OSError: Cannot save file into a non-existent directory

Ankit19 Gupta 46 Reputation points
2022-10-21T15:43:56.92+00:00

I am using Azure ML Studio to read data from a csv file by creating a data asset test5 and write data into a csv file for my current working directory (which is failing). I am submitting a Job using a Compute Cluster and a Custom Environment and I am following the instructions from the tutorial: https://learn.microsoft.com/en-us/azure/machine-learning/tutorial-azure-ml-in-a-day

I have written the code in a notebook cell as:

# Handle to the workspace  
from azure.ai.ml import MLClient  
  
# Authentication package  
from azure.identity import DefaultAzureCredential  
credential = DefaultAzureCredential()  
  
# Get a handle to the workspace  
ml_client = MLClient(  
    credential=credential,  
    subscription_id="abc",  
    resource_group_name="xyz",  
    workspace_name="pqr",  
)  
from azure.ai.ml import command  
from azure.ai.ml import Input  
  
registered_model_name = "read_data"  
env_name = "docker-context"  
job = command(inputs=dict(  
        data=Input(  
            type="uri_file",  
            path="azureml:test5:1",  
        ),  
        registered_model_name=registered_model_name  
    ),     
    code="./src/",  # location of source code  
    command="python main.py --data ${<!-- -->{inputs.data}} --registered_model_name ${<!-- -->{inputs.registered_model_name}}",  
    environment="docker-context:10",  
    compute="amlcluster01",  
    experiment_name="read_data1",  
    display_name="read_data2",  
    )  
ml_client.create_or_update(job)  
  

This works fine.

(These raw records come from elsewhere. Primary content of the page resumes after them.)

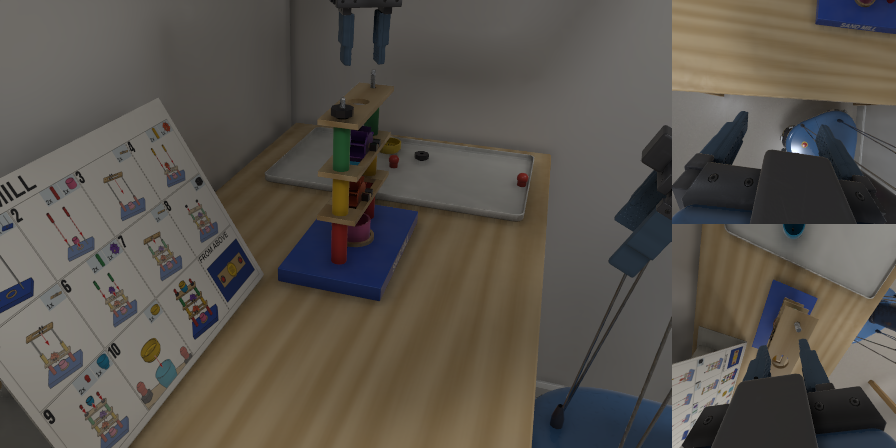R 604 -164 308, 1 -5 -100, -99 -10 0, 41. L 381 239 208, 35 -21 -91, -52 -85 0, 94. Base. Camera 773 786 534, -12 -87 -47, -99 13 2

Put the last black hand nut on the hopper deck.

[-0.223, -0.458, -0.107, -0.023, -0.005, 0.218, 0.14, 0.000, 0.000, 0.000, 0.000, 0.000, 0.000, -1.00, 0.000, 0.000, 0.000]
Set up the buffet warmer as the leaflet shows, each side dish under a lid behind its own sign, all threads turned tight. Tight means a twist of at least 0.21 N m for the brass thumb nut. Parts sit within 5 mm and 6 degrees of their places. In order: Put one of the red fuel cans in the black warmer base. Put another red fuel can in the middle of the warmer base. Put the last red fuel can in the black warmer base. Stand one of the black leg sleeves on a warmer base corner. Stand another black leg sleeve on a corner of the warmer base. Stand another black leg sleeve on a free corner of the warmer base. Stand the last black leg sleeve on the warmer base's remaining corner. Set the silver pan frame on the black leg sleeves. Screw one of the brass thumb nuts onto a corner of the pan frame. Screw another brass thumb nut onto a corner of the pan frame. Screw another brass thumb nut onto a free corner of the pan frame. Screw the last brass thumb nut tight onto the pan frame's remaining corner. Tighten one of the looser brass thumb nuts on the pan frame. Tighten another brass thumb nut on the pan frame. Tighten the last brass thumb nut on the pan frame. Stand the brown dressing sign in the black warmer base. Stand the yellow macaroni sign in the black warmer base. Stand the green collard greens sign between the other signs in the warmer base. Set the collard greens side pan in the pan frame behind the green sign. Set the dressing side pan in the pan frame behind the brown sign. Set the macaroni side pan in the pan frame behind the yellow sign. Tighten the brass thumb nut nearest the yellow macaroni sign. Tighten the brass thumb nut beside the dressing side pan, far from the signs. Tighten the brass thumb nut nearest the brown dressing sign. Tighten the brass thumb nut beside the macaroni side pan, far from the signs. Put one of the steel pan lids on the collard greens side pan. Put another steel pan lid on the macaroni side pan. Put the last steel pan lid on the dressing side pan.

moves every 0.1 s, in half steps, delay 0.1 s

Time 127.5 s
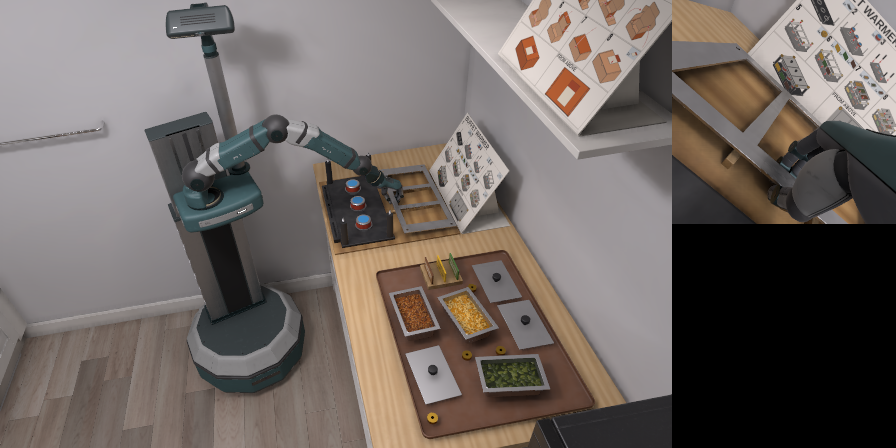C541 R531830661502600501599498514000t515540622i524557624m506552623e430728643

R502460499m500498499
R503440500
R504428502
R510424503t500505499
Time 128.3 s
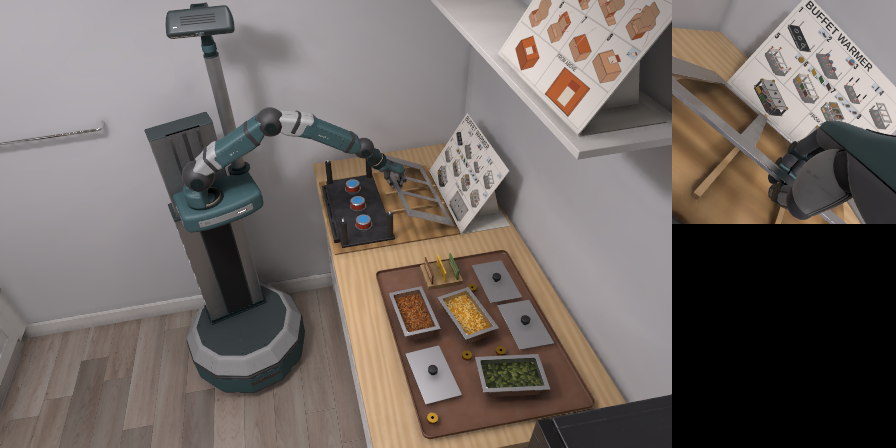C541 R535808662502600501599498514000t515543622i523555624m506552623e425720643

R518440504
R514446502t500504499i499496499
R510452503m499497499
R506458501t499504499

The content of the main.py is:

import os  
import argparse  
import pandas as pd  
  
def main():  
    print("Hello")  
     # input and output arguments  
    parser = argparse.ArgumentParser()  
    parser.add_argument("--data", type=str, help="path to input data")  
    parser.add_argument("--registered_model_name", type=str, help="model name")  
    args = parser.parse_args()  
    print(" ".join(f"{k}={v}" for k, v in vars(args).items()))  
    print("input data:", args.data)  
    read_data=pd.read_csv(args.data)  
    #read_data=pd.read_parquet(args.data, engine='pyarrow')  
    #credit_df = pd.read_excel(args.data, header=1, index_col=0)  
    print(read_data)  
    read_data.to_csv(r'/home/azureuser/cloudfiles/code/Users/Ankit19.Gupta/azureml-in-a-day/src/file3.csv')  
  
    print("Hello World !")  
  
if __name__ == "__main__":  
    main()  
  

Here, all lines of code work fine except read_data.to_csv(r'/home/azureuser/cloudfiles/code/Users/Ankit19.Gupta/azureml-in-a-day/src/file3.csv').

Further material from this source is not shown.